How would a gradual increase in the percentage of fathers who stay home to care for young children while their wives continue working.
If total mortality among children remains constant whereas the incidence of that mortality shifted from late childhood to untimely rates of fertility declined.
Write down a paper analyzing different approaches that might be used by Keynesian theorists and monetary theorists to promote long-run macroeconomic stability.
Assume the subsequent data describe o/p in two different yrs. Compute nominal GDP in every yr.
Illustrate what do you expect would happen to coffee consumption? In what direction would the CPI move, ceteris paribus? Would that change correctly reflect the impact on consumers' welfare? Explain briefly.
What would happen to the value of gold if people discovered that it could easily be made at home from inexpensive materials
Their banks are holding back credit so it is harder for businesses to invest and for consumers to spend
Illustrate what is the relationship between marginal revenue also marginal cost as the firm increases output?
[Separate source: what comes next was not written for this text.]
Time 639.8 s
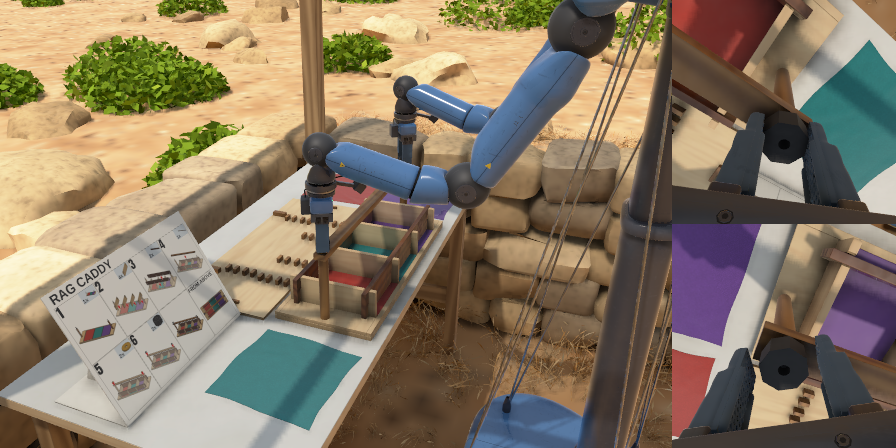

Elucidate how much does your service cost also can I set it up for her to use as a studying resource.
Illustrate what are the Joseph's demands for roses also tulips as a function of prices also income.
Price Elasticity of Demand and Price Elasticity of Supply at the equilibrium point.
Illustrate what would be the insurance premium. Or in other words illustrate what is the expected cost of medical expenses to this population.